Complexity: [MEDIUM] | Time: 45 minutes

Prerequisites: Module 2.2: OS Provisioning & PXE Boot, K8s Distributions


After completing this module, you will be able to:

  1. Evaluate immutable OS options (Talos, Flatcar, Bottlerocket) against traditional Linux distributions for Kubernetes node hosting
  2. Implement an immutable OS deployment pipeline that produces identical, reproducible node images
  3. Design an image update strategy with atomic rollouts and rollback capabilities across bare-metal fleets
  4. Diagnose configuration drift issues in mutable environments and implement immutable alternatives that prevent recurrence

In May 2023, a manufacturing company running Kubernetes on Ubuntu 22.04 across 80 bare metal nodes discovered that 23 of their nodes had diverged from the expected state. Over 14 months, engineers had SSH’d into nodes to debug issues and made “temporary” changes: installing tcpdump here, modifying a sysctl there, adding a cron job on another. Some nodes had different kernel versions because an engineer had manually run apt upgrade on a subset. Three nodes had leftover debugging containers that consumed 4GB of RAM each. Two nodes had modified iptables rules that broke pod networking for certain CIDR ranges.

The platform team spent 3 weeks auditing all 80 nodes, found 47 undocumented changes, and rebuilt 23 nodes from scratch. The postmortem identified the root cause: mutable infrastructure. When any engineer can SSH into a node and change anything, configuration drift is inevitable. It is not a question of discipline — it is a property of the system.
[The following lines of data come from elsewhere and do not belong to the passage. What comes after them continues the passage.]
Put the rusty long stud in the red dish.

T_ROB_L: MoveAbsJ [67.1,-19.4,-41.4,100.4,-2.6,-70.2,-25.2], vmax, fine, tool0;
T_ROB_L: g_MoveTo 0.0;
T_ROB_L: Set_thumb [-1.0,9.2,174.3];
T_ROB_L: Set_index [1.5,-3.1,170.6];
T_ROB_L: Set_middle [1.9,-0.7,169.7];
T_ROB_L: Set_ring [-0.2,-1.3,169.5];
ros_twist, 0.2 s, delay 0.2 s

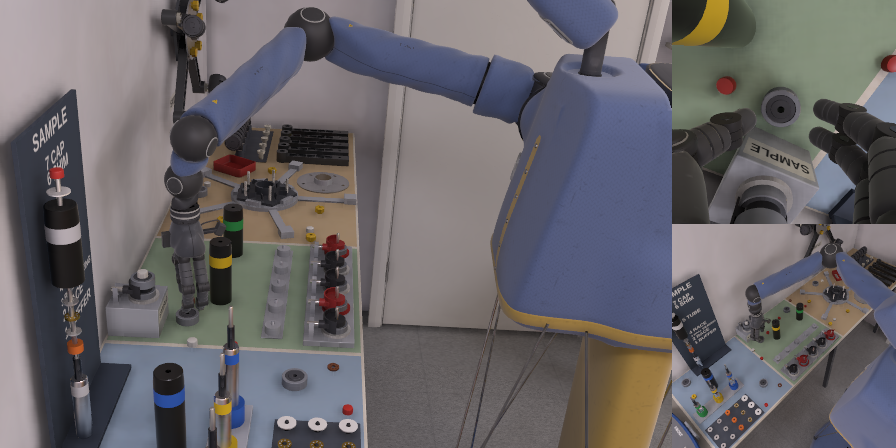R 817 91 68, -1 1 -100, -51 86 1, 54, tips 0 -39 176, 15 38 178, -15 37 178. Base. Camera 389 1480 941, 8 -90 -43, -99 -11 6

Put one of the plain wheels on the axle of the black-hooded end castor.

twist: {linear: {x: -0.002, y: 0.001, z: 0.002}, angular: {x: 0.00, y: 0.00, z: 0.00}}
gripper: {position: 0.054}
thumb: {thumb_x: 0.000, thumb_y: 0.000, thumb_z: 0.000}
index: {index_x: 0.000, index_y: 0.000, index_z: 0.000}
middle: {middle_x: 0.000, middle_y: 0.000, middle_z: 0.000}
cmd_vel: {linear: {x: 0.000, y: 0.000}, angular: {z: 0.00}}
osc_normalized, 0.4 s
Immutable operating systems solve this by making the root filesystem read-only. You cannot SSH in and apt install something. You cannot edit /etc/sysctl.conf. You cannot add cron jobs. The entire OS is a single image that is deployed atomically and replaced atomically. If you need a change, you build a new image and roll it out.
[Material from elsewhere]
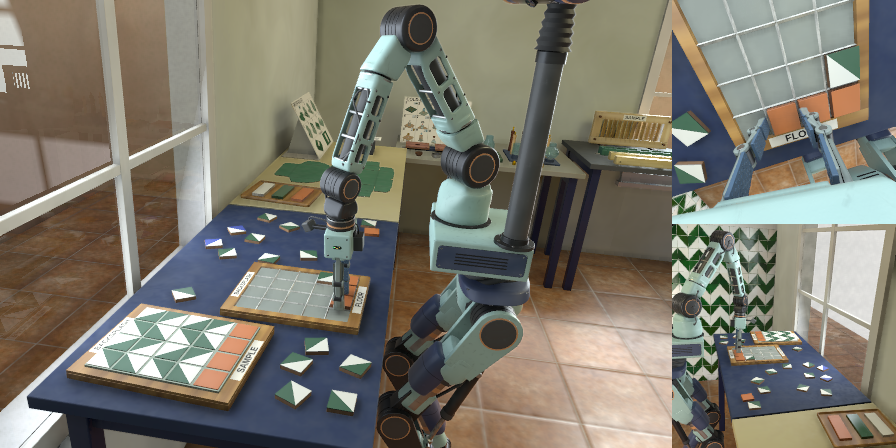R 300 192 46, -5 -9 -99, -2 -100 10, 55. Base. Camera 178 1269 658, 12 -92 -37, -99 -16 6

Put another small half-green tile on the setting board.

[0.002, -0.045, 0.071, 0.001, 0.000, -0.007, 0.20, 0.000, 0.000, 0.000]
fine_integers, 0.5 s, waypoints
The Printer Cartridge Analogy

A mutable OS is like a refillable ink cartridge — you can add more ink, change the color, clean the nozzle, but eventually it gets messy and inconsistent. An immutable OS is like a sealed cartridge — when it runs out, you replace the entire unit. It is always in a known state. You never debug “why is this cartridge printing blue instead of black” because every cartridge from the factory is identical.


  • Why immutable OS matters more on bare metal than in cloud
  • Talos Linux: Kubernetes-native, API-driven, no SSH
  • Flatcar Container Linux: CoreOS successor, systemd-based
  • Red Hat CoreOS (RHCOS): OpenShift’s immutable foundation
  • How to choose between them
  • Upgrade strategies for immutable OS on bare metal

In the cloud, you can terminate and recreate instances. Configuration drift is less dangerous because you can destroy the drifted instance and launch a fresh one in minutes. On bare metal, reprovisioning means PXE booting, waiting for OS installation, and rejoining the cluster — a 15-30 minute process that requires network infrastructure (DHCP, TFTP).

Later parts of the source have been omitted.